Sláintecare essential to reform of dysfunctional healthcare system says Shortall
Full implementation of the Sláintecare policy is essential for the effective reform of our health and social care services, Social Democrats co-leader, Róisín Shortall, told the SIPTU Health Division Biennial Delegate Conference in Waterford on Wednesday, 26th October.
Shortall said: “Sláintecare is a 10-year roadmap for reform of our health and social care services, to get us from the current two-tier unfair and unequal and in many ways dysfunctional, health service to a universal single-tier health and social care service where people can access timely care on the basis of health need and not on their ability to pay.
“The Sláintecare report was published in May 2017 so we’re now coming to the end of year five, and the question is ‘What have we got to show for it?’ The first two years consisted of lip-service from the Fine Gael government where the Minister for Health talked the talk but didn’t actually walk the walk. The term Sláintecare became a convenient brand for him to wrap himself in.
“It seemed that most senior government politicians assumed that Sláintecare would go the way of those other health reports and be forgotten. However, when it came to the general election in early 2020, Sláintecare was adopted as official policy by all parties. No one had a Plan B.”
She added: “Like many things in life, the causes of the dysfunction and inequality of our health service are down to political choices, bad choices, which favour vested interest over the public interest.”

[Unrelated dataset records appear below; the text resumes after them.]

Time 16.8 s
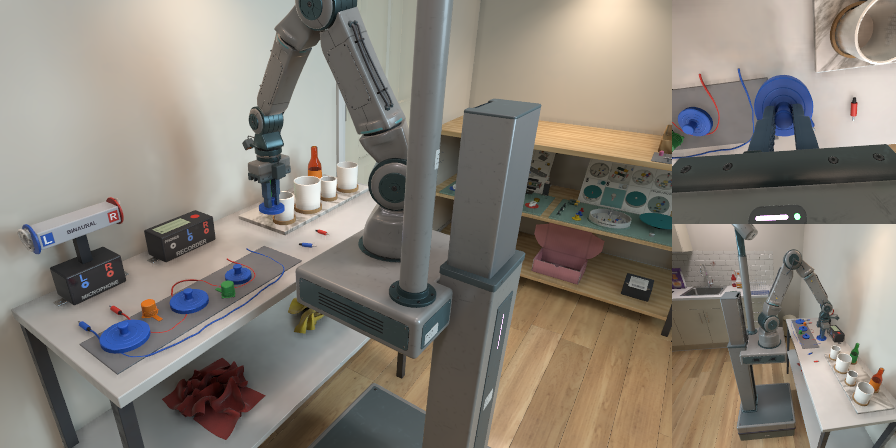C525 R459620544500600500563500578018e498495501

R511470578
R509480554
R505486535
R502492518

SIPTU Health Division Organiser, Kevin Figgis, said “Change is an integral part of working within the health service. Our members have demonstrated their ability to work in a changing environment over many, many years. They will not be found wanting when it comes to engaging with the implementation of Sláintecare.”
He added: “However, as we begin to grapple with what this entails, we will be doing so from the principled position that we will not be engaging with any programme that could be seen as eroding the hard-won terms and conditions that our members have fought for. SIPTU will not be engaging with any reform agenda that includes the outsourcing of our members’ roles to third parties.”
Róisín Shortall addressed the SIPTU Health Division Biennial Delegate Conference in the Tower Hotel, The Mall, Waterford City as a guest speaker on October 26th.